Average realized natural gas price decreased 3% to $2.49 per Mcf in
2016 from $2.56 per Mcf in 2015. This decrease is primarily a
result of the decrease in realized price in our Piceance Basin
properties partially offset by the increase in average Henry Hub
natural gas index price of $0.12 per Mcf and improvements in
regional differentials. Finally, our average realized NGL price
increased 21% to $0.35 per gallon in 2016 from $0.29 per gallon in
2015.
- Production expenses, excluding ad valorem taxes, decreased 13%
to $40.1 million in 2016 from $46.0 million in 2015, primarily due
to cost reduction efforts on historical properties and asset
divestitures, partially offset by production expenses related to
our acquisition of East Texas properties ($5.0 million). On an
average cost per Boe basis, production expenses excluding ad
valorem taxes decreased 16% to $10.14 per Boe in 2016 from $12.14
per Boe in 2015, driven primarily by cost reduction efforts in our
historical properties.
- General and administrative expenses, excluding unit-based
Long-Term Incentive Plan compensation expense decreased to $7.8
million in 2016 from $14.5 million in 2015, reflecting a reduction
in transaction related costs.
- Cash settlements received on our commodity derivatives during
2016 were $11.6 million compared to $26.8 million in 2015. While
commodity prices were lower in 2016, the decline in cash
settlements received is a result of the reduced nominal volumes
hedges in Q3 2016 compared to Q3 2015 and a lower weighted average
hedge price.
- Total development capital expenditures decreased to $6.9
million in 2016 from $7.9 million in 2015. The 2016 activity was
comprised mainly of the drilling and completion of joint
development agreement wells, East Texas recompletions and workovers
and capital costs related to CO2 properties.
Financial and Operating Results - Nine-Month Period
Ended September 30, 2016 Compared to Nine-Month Period Ended
September 30, 2015
- Production increased 23% to 44,372 Boe/d from 36,194 Boe/d
primarily due to acquisitions in the second half of 2015 including
the acquisition of East Texas properties. These increases were
partially offset by declines in our oil production driven by asset
divestitures and natural production declines.

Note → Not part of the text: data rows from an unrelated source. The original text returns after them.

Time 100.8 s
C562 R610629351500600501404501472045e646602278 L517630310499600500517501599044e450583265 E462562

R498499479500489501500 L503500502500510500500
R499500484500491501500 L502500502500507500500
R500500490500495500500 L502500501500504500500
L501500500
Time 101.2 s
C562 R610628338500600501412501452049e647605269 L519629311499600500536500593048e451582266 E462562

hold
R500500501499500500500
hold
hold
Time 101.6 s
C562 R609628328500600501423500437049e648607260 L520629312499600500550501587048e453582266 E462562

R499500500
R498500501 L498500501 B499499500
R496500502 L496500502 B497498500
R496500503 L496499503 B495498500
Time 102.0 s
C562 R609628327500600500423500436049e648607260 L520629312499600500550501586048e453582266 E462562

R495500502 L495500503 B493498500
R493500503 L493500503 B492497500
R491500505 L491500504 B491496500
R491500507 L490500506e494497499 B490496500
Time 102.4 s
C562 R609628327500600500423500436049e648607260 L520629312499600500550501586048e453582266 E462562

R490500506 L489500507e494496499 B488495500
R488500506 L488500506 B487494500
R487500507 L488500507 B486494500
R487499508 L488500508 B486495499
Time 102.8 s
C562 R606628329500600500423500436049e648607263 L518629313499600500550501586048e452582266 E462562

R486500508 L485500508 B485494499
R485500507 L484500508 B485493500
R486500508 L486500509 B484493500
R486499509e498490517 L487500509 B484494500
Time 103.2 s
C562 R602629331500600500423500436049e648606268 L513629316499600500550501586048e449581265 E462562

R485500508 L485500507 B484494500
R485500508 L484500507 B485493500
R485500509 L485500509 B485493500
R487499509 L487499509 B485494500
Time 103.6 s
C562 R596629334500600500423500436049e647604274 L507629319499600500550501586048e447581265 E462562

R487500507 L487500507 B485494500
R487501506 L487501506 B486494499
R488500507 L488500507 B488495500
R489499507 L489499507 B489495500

- Average realized price, excluding net cash settlements from
commodity derivatives, decreased 30% to $18.32 per Boe in 2016 from
$26.20 per Boe in 2015 driven by the significant decline in
commodity prices as well as the increase in NGL and natural gas
production as a percentage of total production. Average realized
oil price decreased 21% to $35.94 in 2016 from $45.22 in 2015
driven by a decrease in the average WTI crude oil price of $9.59
per Bbl. Average realized natural gas price decreased 21% to $2.03
per Mcf in 2016 from $2.58 per Mcf in 2015. This decrease is a
result of the decrease in the average Henry Hub natural gas index
price of approximately $0.46 per Mcf. Finally, our average realized
NGL price decreased 12% to $0.36 per gallon in 2016 from $0.41 per
gallon in 2015. This decrease is due to lower commodity
prices.
- Despite additional expenses from our acquisition of East Texas
properties of approximately $19.8 million, our production expenses,
excluding ad valorem taxes, decreased 5% to $128.3 million in 2016
from $134.7 million in 2015. On an average cost per Boe basis,
production expenses decreased 23% to $10.55 per Boe in 2016 from
$13.63 per Boe in 2015. These significant savings were driven
primarily by expense reduction efforts across our historical
property set ($26.2 million) as well as the inclusion of lower cost
natural gas properties acquired in East Texas.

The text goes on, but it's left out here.